1.3 All deviating agreements must be in writing and signed by an authorized person of ACM in order to be effective. The same applies to the cancellation of agreements as well as the waiver of the requirement of the written form. In this respect, the double written form requirement applies.
1.4 Verbal agreements are only binding on ACM if ACM confirms this agreement in writing.
2. offer and conclusion of contract
2.1 ACM’s offers are subject to change at any time. Any verbal agreement made by an employee is only binding after express and verifiable written confirmation.
2.2 The information contained in brochures, flyers, price lists or other documents is not binding at any time, unless its binding nature was expressly declared in the order confirmation. The order confirmation is decisive for the content and scope of the delivery, even if it deviates from the customer order and the customer does not immediately object to its content.
3.1 ACM reserves all property rights and copyrights to all documents provided to the purchaser in connection with the placing of the order, such as prices, calculations, drawings or other confidential documents.
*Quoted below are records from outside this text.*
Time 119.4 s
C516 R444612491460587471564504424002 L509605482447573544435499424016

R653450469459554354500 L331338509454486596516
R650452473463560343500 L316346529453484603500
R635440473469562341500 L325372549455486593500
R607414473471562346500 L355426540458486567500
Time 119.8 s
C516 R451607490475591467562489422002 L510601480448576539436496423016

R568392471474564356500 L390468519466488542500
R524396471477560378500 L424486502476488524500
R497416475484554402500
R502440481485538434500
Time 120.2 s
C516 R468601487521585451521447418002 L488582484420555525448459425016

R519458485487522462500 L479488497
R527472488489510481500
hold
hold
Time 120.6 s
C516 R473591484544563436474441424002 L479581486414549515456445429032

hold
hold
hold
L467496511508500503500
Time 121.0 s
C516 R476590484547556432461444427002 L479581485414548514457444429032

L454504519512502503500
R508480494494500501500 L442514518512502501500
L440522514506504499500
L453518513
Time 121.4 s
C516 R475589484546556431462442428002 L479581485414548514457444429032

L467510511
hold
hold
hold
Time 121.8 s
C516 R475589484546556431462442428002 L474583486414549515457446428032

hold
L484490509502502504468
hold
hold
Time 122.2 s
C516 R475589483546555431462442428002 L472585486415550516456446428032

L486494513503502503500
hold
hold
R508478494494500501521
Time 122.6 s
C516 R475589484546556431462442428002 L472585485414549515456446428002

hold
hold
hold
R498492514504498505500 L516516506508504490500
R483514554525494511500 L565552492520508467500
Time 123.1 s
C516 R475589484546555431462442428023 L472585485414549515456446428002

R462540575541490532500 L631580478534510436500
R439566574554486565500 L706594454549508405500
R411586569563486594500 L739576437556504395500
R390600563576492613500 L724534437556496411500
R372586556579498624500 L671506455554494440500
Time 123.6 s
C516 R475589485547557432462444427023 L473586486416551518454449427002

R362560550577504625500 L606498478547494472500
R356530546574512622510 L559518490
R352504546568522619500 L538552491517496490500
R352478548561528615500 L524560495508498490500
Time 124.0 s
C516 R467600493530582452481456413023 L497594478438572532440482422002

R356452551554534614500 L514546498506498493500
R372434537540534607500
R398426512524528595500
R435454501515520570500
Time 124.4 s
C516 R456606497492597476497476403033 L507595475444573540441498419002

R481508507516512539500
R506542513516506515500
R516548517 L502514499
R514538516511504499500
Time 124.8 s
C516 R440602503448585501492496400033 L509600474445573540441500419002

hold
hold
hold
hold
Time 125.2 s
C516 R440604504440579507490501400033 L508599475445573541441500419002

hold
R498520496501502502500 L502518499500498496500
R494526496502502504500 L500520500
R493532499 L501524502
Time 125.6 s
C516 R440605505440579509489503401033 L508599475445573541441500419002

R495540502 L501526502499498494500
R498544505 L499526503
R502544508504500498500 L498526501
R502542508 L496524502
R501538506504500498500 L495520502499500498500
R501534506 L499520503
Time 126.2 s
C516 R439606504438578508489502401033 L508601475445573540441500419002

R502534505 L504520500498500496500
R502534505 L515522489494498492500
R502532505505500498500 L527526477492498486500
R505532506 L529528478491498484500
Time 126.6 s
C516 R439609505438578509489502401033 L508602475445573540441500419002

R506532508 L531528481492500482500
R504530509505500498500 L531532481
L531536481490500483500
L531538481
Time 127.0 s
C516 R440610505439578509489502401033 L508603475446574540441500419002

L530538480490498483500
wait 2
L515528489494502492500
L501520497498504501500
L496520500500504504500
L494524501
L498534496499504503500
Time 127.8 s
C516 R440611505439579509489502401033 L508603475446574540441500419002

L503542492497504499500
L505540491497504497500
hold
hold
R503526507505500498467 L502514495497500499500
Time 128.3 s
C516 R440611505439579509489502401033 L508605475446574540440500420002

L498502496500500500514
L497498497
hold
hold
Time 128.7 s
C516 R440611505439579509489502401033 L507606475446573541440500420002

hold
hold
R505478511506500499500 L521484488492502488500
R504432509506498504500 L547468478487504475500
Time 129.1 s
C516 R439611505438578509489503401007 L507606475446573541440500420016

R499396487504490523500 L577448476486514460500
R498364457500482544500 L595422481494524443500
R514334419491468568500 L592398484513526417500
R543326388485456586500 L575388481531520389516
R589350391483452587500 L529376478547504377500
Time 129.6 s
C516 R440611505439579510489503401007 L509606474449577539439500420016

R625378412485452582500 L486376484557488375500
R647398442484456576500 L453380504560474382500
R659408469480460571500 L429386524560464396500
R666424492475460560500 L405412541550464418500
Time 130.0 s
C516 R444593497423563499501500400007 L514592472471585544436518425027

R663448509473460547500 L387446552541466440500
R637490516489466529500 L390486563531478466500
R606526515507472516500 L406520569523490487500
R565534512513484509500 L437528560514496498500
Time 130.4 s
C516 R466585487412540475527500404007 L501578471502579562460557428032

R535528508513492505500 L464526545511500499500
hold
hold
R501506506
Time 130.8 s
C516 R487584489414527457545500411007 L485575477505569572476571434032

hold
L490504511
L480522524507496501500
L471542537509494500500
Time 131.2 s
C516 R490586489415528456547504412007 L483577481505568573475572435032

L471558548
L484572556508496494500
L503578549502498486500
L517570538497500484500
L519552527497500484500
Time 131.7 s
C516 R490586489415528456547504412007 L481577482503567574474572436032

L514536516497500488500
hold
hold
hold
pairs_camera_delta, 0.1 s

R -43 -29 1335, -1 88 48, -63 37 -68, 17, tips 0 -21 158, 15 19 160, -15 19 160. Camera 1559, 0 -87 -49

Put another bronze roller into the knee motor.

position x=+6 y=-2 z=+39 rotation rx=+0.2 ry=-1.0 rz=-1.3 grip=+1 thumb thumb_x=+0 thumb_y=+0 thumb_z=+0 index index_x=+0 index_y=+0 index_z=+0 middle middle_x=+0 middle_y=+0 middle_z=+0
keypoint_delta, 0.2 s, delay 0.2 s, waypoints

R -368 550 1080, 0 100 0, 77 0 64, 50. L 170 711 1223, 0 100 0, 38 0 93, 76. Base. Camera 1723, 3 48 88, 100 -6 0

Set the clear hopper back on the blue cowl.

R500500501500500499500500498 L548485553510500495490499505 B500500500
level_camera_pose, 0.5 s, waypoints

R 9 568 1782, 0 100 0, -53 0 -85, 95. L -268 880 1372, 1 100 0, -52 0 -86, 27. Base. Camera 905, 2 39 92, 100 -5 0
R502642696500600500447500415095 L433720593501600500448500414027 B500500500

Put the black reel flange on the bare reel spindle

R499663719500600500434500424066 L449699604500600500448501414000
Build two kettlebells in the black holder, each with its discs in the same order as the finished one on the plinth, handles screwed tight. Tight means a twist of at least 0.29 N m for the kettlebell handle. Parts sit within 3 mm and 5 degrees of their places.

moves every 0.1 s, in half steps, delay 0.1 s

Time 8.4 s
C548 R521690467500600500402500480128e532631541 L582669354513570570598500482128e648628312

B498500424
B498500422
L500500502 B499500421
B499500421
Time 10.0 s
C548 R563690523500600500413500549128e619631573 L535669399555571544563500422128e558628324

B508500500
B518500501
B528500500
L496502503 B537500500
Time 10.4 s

This means that all information provided to the purchaser must be treated confidentially, unless ACM explicitly states that such information is not to be treated as confidential.
3.2 If ACM does not accept the purchaser’s offer within the period of 2 weeks, these documents must be returned immediately.
3.3 Supplementary to 3.1, it applies in particular to utility models that the purchaser is not entitled to carry out the following actions without the express consent of ACM:
a.) The dissemination of the design as well as the construction method, also via third parties.
b.) The passing on of the utility model or illustrations thereof to third parties.
c.) The use of the design for own production.
d.) The copying or imitation of the design or any other infringement of copyright, also by third parties.
3.4 If the customer culpably violates the aforementioned obligations under 3.3, he shall be obliged to pay an appropriate contractual penalty, excluding the defence of continuation of the contract, in an amount of up to EUR 250,000 for each case of violation.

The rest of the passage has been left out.